What Is An Example of Closed End Credit?
The two most common types of closed end credit are home loans and car loans. With both types, the lender (usually a bank) agrees to give the borrower (you) a certain amount of money (the loan amount), at a certain interest rate, with a set amount of time to complete all of the payments. With a home loan or mortgage, the typical length of time is usually 15 years or 30 years. Generally, most people tend to choose a mortgage with a fixed rate of interest so they can have relative certainty regarding their payments.
Most car loans are between 5 and 6 years and feature the option, like mortgages, for fixed or adjustable rates. Like with mortgages, there are advantages and disadvantages to either approach.

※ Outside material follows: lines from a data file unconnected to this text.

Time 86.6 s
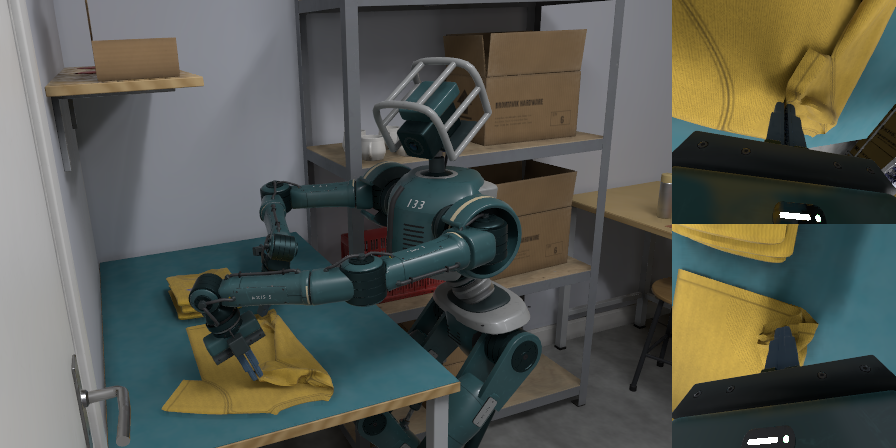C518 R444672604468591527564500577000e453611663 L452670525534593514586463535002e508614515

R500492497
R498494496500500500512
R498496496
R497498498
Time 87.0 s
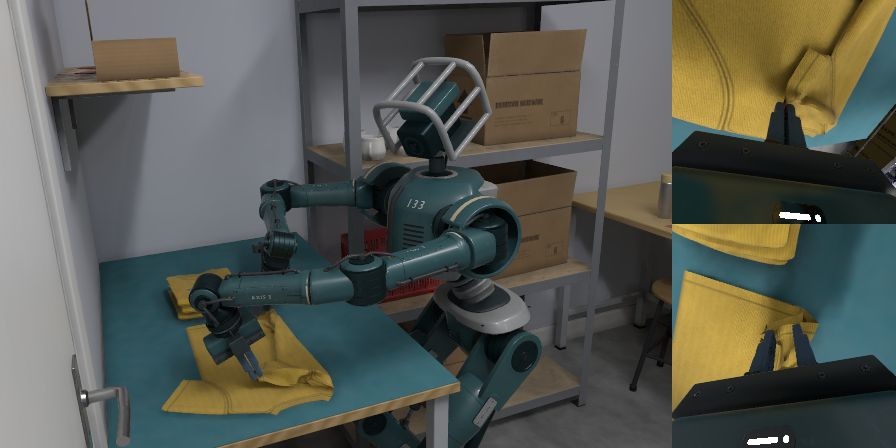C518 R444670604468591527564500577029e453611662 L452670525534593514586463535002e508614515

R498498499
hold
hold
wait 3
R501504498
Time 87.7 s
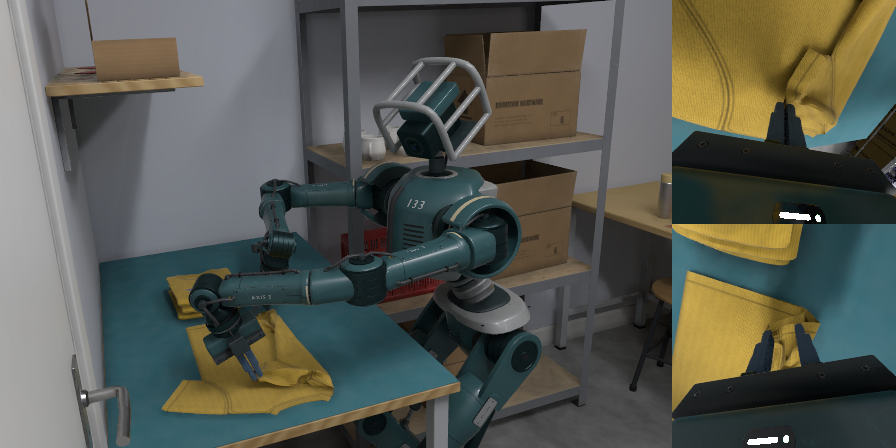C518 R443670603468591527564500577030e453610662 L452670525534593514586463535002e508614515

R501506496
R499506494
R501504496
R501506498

Closed-end loans make things pretty straightforward. If you make your payments on time, you keep the item for which you took out the loan. If you miss too many payments and default on the loan, you will lose the car or the home for which you are using the loan.
And, unlike with an open-end loan, the amount of money you are receiving from your current closed-end loan cannot be increased as you make payments. When you get your car loan through a bank or car dealership, the amount you are borrowing is set when you sign the agreement. You cannot obtain extra money without taking out another loan.
Also, a closed-end loan can only be used for the purchase for which you are seeking the loan. In other words, you cannot attempt to take out a car loan but use the money to buy something else. Your lender is giving you the money on the condition that you will use it for the initial reason you came to them. An attempt to use a car loan for another purchase can create serious problems for you and your credit score.
So, now that we have more fully explained what a closed-end loan is and how its structure creates its limits, you probably want to know more about open-end loans so that you can be sure you fully understand the way your car loan works. The good news is that we have done the research regarding open-end loans, too. Once you read a little bit about an open-end loan and how it works, you can be confident that you’ll understand exactly how your car loan will work.
How Do Open Loans Work?
While closed-end loans limit the amount of money you can borrow over the life of the loan, open-end loans give you more flexibility. As you make payments, you can increase the amount of money to which you have access through an open-end loan.
Similarly, there is no set end date with an open loan. This means that you can take as long as you want to pay back the loan, provided that you continue to make consistent payments.
The simplest and most common example of an open-end loan is a credit card. Credit cards allow you to pay minimum amounts each month and do not demand that all of the money you borrowed is paid back by a certain date. In fact, it works to the credit card company’s benefit when you pay the loan back over an extended period of time.
Ultimately, an open-end loan allows borrowers to take as long as necessary to pay back the loan and enables them to borrow additional money over the life of the loan. These are the basic and key differences between open-end loans and closed-end loans, but they are not the only differences.
Whether you use a credit card or take out an auto loan, the key is to make consistent, timely payments. Falling behind can lead to disastrous consequences and create a lifetime of issues. Failure to pay can cost you your house or car and ruin your credit. As you are researching car loans, it is important to understand the best way to pay off your loan.
Is It Better to Pay Principal or Interest on a Car Credit?
Because car loans are closed-end, the sooner you can pay them off, the better. That’s why, when dealing with a closed-end loan, it’s always best to pay the principal (the amount you borrowed) rather than just the interest.
When you take out a loan, it is structured so that you focus on paying the interest first. This means that you can go months or years making payments on time and not make a dent in the actual loan amount itself. When you pay only the amount due, you are paying towards the interest only. This means that you are costing yourself money in the long run.
The simplest way to quickly pay off your loan is to pay more than the amount due each month. However, not all lenders allow this. You will need to be sure that you can work out this type of payment structure with them in advance. You cannot assume that the extra payment amount will automatically be credited to your principal.
Whenever possible, though, you should always attempt to focus on the principal rather than the interest. This is especially true for a closed-end car loan. After all, the sooner you finish making the payments, the sooner you are the sole owner of the vehicle.
Be Sure to Consider All of Your Options When Purchasing A Car
As you prepare to purchase a vehicle, make sure that you have considered all of your options. Financing your car through a closed-end loan can be a great solution. Just be sure that you understand the terms and conditions of the loan, and remember that you can use the information from this post to make an informed decision.